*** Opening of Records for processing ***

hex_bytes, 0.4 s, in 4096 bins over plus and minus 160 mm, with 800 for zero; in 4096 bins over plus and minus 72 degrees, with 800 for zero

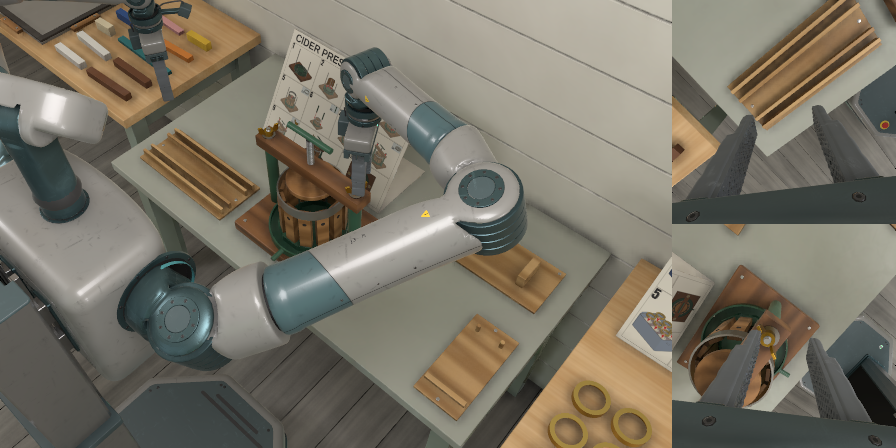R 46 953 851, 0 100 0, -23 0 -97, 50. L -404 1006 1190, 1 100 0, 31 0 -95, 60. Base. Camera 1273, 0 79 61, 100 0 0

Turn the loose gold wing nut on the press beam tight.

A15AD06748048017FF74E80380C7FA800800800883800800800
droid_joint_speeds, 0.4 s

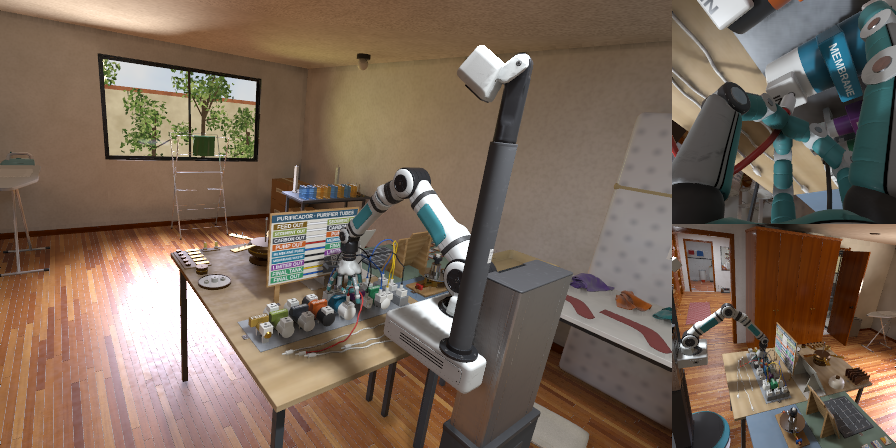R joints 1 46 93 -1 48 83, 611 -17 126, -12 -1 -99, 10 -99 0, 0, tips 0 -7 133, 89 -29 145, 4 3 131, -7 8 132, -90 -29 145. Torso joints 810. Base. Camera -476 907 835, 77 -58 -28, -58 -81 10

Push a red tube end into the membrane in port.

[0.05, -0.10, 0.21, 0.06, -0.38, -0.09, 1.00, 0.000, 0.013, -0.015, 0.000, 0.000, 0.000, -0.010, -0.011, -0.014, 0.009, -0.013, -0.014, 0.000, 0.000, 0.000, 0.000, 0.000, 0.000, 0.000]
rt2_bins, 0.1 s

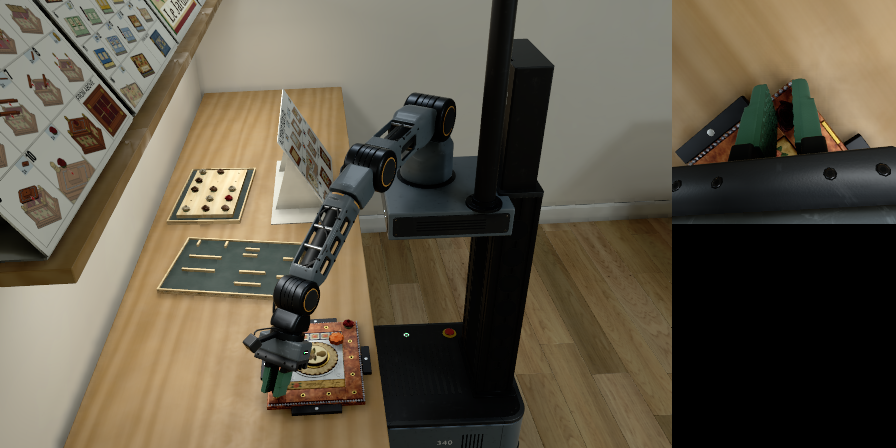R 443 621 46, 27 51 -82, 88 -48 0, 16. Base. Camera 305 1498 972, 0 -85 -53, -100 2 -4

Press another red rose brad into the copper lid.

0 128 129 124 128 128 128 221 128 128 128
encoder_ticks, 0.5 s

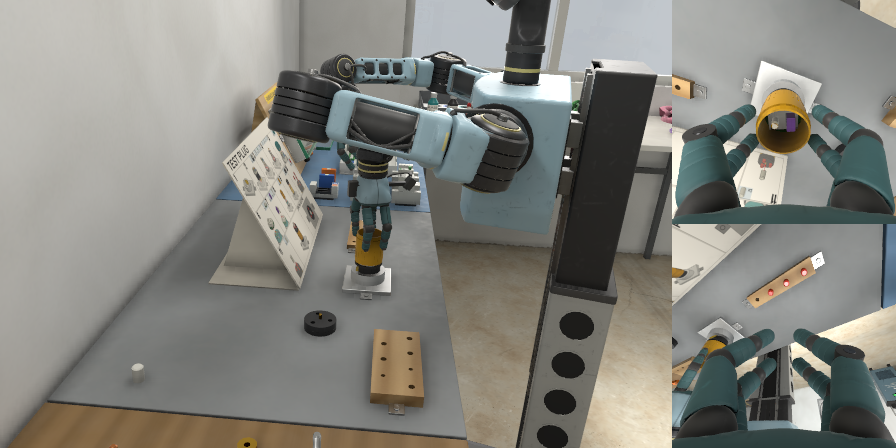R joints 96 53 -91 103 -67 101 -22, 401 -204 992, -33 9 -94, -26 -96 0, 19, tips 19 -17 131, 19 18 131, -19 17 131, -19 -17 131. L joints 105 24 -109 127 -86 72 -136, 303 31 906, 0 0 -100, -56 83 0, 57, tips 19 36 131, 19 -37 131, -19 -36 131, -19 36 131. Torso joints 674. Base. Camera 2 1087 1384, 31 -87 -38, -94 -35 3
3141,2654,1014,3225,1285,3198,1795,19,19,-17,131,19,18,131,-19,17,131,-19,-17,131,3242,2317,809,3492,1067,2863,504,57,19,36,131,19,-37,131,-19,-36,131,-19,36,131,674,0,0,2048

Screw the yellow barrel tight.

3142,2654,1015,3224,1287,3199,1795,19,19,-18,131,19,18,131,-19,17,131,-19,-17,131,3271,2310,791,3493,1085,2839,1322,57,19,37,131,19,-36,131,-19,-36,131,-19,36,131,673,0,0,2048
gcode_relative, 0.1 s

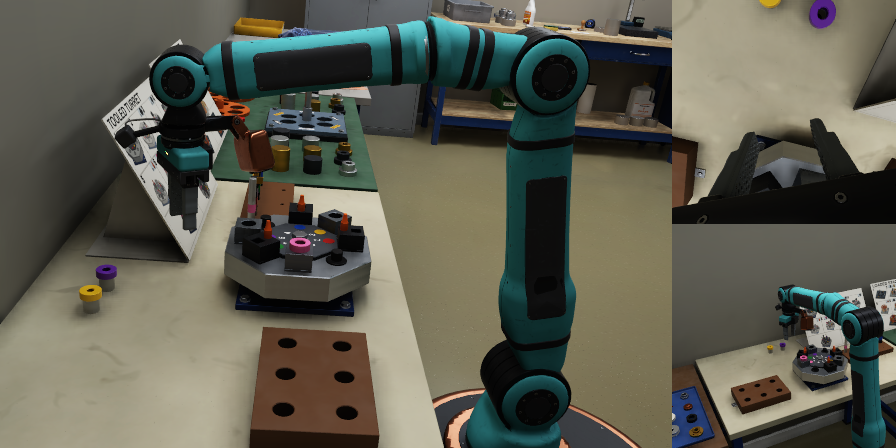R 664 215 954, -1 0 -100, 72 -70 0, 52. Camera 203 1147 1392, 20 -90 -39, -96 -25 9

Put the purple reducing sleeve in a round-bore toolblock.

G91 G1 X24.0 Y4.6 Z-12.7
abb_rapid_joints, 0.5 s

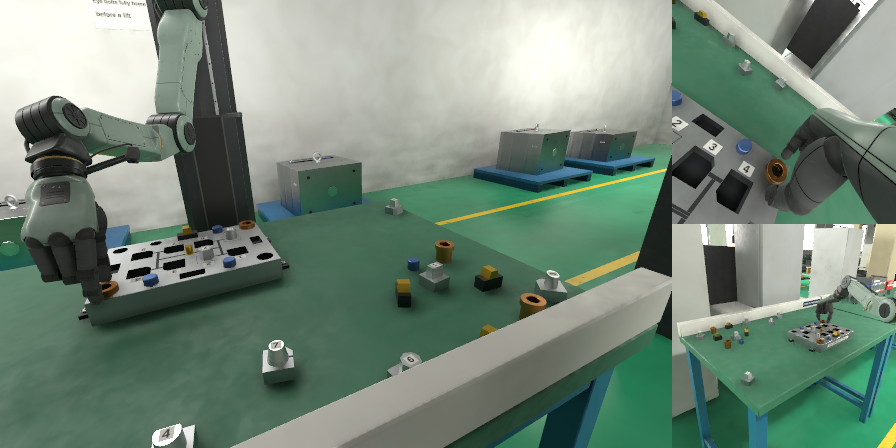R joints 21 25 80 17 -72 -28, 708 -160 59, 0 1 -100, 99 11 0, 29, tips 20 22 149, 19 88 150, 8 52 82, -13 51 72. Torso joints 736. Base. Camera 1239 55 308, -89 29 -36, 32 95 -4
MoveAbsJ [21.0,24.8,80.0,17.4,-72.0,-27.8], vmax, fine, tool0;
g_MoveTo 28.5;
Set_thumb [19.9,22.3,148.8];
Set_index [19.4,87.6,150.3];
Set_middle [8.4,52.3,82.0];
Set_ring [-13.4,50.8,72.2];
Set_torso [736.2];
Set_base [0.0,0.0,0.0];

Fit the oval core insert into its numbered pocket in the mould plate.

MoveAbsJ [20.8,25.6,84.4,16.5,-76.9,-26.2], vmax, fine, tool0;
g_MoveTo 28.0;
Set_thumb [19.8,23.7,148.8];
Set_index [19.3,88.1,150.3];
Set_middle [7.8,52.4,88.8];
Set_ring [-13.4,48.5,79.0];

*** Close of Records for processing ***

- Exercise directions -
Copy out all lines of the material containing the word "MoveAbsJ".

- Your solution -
MoveAbsJ [21.0,24.8,80.0,17.4,-72.0,-27.8], vmax, fine, tool0;
MoveAbsJ [20.8,25.6,84.4,16.5,-76.9,-26.2], vmax, fine, tool0;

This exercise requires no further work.